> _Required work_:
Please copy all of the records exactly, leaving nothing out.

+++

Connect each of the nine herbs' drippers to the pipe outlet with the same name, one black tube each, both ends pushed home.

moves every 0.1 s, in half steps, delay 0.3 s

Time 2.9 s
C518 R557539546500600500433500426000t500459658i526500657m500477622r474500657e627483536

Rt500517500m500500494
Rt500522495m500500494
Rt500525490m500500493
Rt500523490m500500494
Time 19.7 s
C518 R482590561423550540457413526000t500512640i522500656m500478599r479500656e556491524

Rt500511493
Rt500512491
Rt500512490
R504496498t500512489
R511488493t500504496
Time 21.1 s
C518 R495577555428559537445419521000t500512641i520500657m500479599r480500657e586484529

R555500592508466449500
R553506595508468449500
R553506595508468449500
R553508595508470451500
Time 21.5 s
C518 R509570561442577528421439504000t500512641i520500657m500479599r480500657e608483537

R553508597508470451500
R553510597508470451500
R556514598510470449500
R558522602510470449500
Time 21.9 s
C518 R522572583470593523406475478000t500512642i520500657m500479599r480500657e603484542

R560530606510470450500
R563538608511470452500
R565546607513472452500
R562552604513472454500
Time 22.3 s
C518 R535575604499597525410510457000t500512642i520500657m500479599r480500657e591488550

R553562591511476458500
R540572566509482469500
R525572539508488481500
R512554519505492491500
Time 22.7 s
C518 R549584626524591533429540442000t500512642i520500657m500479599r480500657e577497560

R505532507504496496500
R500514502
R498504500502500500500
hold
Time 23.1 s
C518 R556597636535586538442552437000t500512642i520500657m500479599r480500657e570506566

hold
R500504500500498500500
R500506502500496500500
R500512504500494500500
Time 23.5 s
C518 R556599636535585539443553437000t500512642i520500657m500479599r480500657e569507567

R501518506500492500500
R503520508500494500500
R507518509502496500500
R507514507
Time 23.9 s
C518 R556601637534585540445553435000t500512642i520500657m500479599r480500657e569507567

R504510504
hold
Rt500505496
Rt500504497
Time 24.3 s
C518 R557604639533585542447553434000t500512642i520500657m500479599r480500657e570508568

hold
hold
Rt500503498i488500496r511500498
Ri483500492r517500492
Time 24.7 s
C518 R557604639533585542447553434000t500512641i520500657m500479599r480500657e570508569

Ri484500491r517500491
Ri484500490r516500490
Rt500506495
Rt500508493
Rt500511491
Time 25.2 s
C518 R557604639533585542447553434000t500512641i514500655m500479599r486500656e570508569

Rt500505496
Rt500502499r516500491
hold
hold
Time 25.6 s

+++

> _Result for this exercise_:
Connect each of the nine herbs' drippers to the pipe outlet with the same name, one black tube each, both ends pushed home.

moves every 0.1 s, in half steps, delay 0.3 s

Time 2.9 s
C518 R557539546500600500433500426000t500459658i526500657m500477622r474500657e627483536

Rt500517500m500500494
Rt500522495m500500494
Rt500525490m500500493
Rt500523490m500500494
Time 19.7 s
C518 R482590561423550540457413526000t500512640i522500656m500478599r479500656e556491524

Rt500511493
Rt500512491
Rt500512490
R504496498t500512489
R511488493t500504496
Time 21.1 s
C518 R495577555428559537445419521000t500512641i520500657m500479599r480500657e586484529

R555500592508466449500
R553506595508468449500
R553506595508468449500
R553508595508470451500
Time 21.5 s
C518 R509570561442577528421439504000t500512641i520500657m500479599r480500657e608483537

R553508597508470451500
R553510597508470451500
R556514598510470449500
R558522602510470449500
Time 21.9 s
C518 R522572583470593523406475478000t500512642i520500657m500479599r480500657e603484542

R560530606510470450500
R563538608511470452500
R565546607513472452500
R562552604513472454500
Time 22.3 s
C518 R535575604499597525410510457000t500512642i520500657m500479599r480500657e591488550

R553562591511476458500
R540572566509482469500
R525572539508488481500
R512554519505492491500
Time 22.7 s
C518 R549584626524591533429540442000t500512642i520500657m500479599r480500657e577497560

R505532507504496496500
R500514502
R498504500502500500500
hold
Time 23.1 s
C518 R556597636535586538442552437000t500512642i520500657m500479599r480500657e570506566

hold
R500504500500498500500
R500506502500496500500
R500512504500494500500
Time 23.5 s
C518 R556599636535585539443553437000t500512642i520500657m500479599r480500657e569507567

R501518506500492500500
R503520508500494500500
R507518509502496500500
R507514507
Time 23.9 s
C518 R556601637534585540445553435000t500512642i520500657m500479599r480500657e569507567

R504510504
hold
Rt500505496
Rt500504497
Time 24.3 s
C518 R557604639533585542447553434000t500512642i520500657m500479599r480500657e570508568

hold
hold
Rt500503498i488500496r511500498
Ri483500492r517500492
Time 24.7 s
C518 R557604639533585542447553434000t500512641i520500657m500479599r480500657e570508569

Ri484500491r517500491
Ri484500490r516500490
Rt500506495
Rt500508493
Rt500511491
Time 25.2 s
C518 R557604639533585542447553434000t500512641i514500655m500479599r486500656e570508569

Rt500505496
Rt500502499r516500491
hold
hold
Time 25.6 s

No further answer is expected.